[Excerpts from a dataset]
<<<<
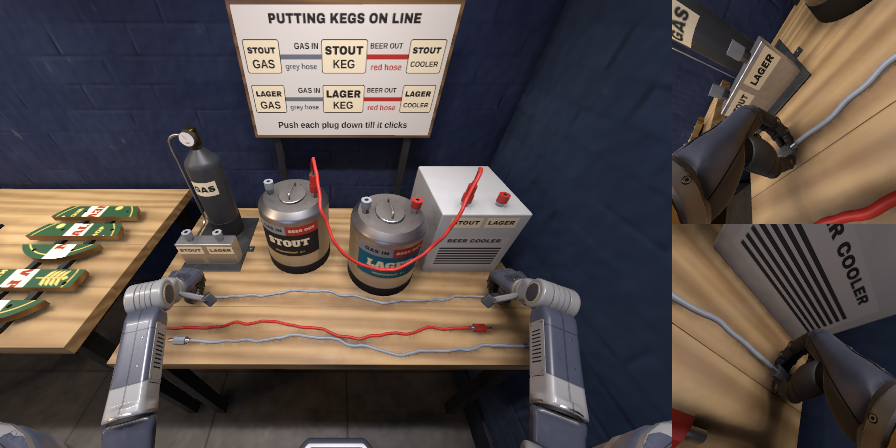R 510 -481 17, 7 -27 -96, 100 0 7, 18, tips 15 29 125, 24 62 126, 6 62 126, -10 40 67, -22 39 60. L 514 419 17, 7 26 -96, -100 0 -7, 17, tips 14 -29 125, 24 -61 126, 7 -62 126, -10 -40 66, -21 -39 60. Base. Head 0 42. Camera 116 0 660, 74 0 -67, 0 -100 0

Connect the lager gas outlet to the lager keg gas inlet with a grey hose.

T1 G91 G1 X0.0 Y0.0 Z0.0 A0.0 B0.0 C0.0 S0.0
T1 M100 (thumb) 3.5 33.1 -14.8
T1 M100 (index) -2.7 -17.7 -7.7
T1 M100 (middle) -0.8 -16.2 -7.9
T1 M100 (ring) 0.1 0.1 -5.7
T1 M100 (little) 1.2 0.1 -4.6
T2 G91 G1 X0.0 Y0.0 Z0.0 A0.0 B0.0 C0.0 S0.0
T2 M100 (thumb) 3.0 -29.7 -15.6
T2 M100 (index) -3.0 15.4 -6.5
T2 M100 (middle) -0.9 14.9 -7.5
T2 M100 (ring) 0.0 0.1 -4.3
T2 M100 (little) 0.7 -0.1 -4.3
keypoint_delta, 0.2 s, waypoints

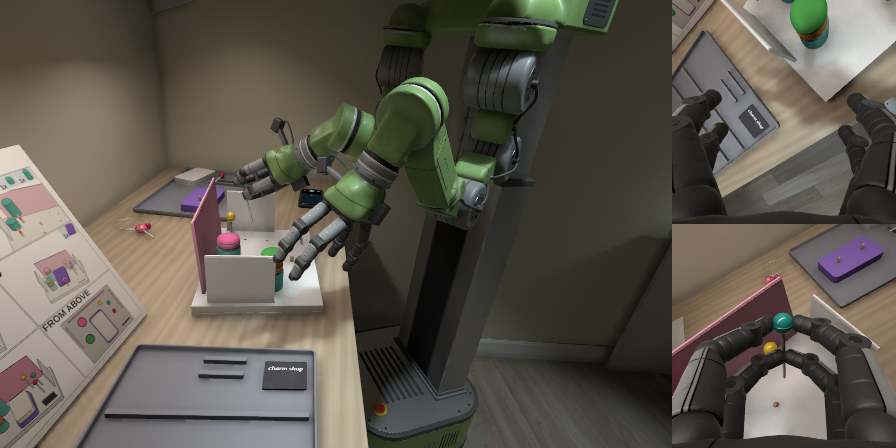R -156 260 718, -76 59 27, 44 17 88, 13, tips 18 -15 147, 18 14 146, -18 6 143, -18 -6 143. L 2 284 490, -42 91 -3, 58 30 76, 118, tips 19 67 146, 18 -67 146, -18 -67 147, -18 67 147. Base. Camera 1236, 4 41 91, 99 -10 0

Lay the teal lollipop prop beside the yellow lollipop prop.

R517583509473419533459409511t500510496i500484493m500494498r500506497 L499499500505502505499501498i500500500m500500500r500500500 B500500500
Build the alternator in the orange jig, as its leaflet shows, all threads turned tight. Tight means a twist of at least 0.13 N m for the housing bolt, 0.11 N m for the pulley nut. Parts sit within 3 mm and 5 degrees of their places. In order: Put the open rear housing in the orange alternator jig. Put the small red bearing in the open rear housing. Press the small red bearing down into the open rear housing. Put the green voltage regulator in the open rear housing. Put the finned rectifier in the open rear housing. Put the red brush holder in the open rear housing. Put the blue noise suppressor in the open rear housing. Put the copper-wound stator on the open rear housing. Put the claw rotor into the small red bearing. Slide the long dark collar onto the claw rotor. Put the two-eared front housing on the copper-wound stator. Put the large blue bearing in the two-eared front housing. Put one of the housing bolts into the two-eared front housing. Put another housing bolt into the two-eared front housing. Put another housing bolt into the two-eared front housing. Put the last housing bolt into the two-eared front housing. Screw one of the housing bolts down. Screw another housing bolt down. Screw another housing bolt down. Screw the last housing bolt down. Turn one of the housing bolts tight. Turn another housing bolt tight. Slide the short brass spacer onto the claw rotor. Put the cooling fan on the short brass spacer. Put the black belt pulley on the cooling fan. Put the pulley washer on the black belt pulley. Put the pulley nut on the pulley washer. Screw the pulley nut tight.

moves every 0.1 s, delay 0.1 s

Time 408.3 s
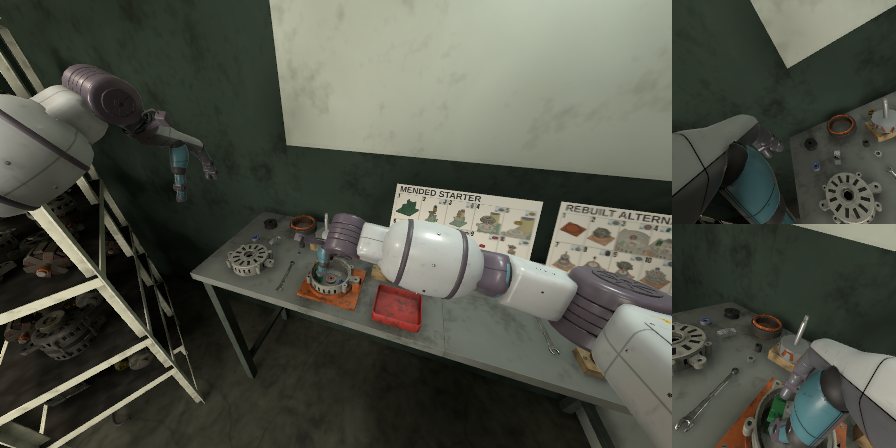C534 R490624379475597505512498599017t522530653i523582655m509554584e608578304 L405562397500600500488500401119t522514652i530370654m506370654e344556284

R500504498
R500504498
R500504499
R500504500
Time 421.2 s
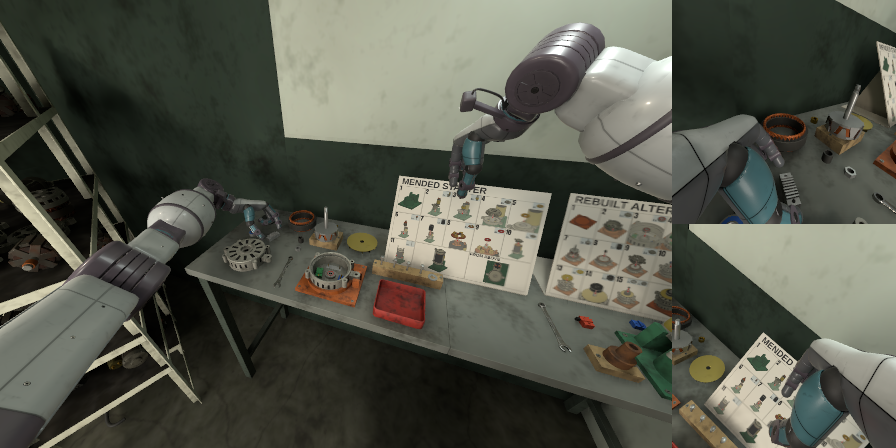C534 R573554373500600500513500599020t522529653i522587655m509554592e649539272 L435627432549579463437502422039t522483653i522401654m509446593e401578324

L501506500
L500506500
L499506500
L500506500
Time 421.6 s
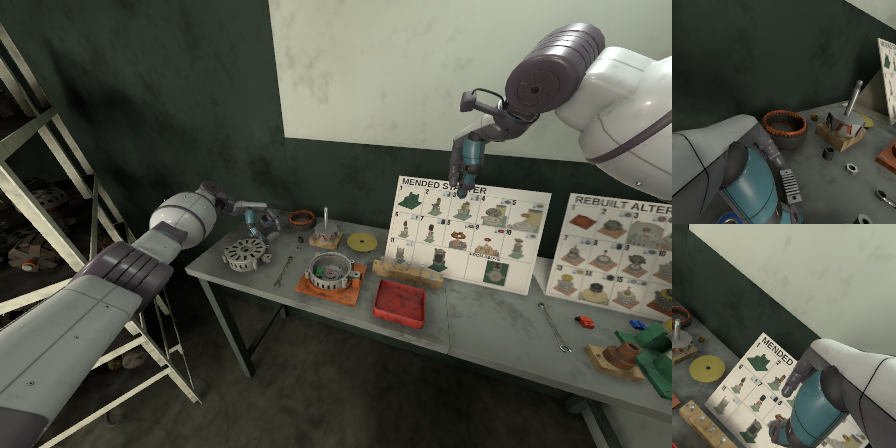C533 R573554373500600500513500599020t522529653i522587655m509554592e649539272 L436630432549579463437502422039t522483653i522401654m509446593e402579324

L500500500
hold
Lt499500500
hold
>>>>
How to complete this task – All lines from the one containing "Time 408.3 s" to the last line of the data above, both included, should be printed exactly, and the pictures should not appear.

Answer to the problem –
Time 408.3 s
C534 R490624379475597505512498599017t522530653i523582655m509554584e608578304 L405562397500600500488500401119t522514652i530370654m506370654e344556284

R500504498
R500504498
R500504499
R500504500
Time 421.2 s
C534 R573554373500600500513500599020t522529653i522587655m509554592e649539272 L435627432549579463437502422039t522483653i522401654m509446593e401578324

L501506500
L500506500
L499506500
L500506500
Time 421.6 s
C533 R573554373500600500513500599020t522529653i522587655m509554592e649539272 L436630432549579463437502422039t522483653i522401654m509446593e402579324

L500500500
hold
Lt499500500
hold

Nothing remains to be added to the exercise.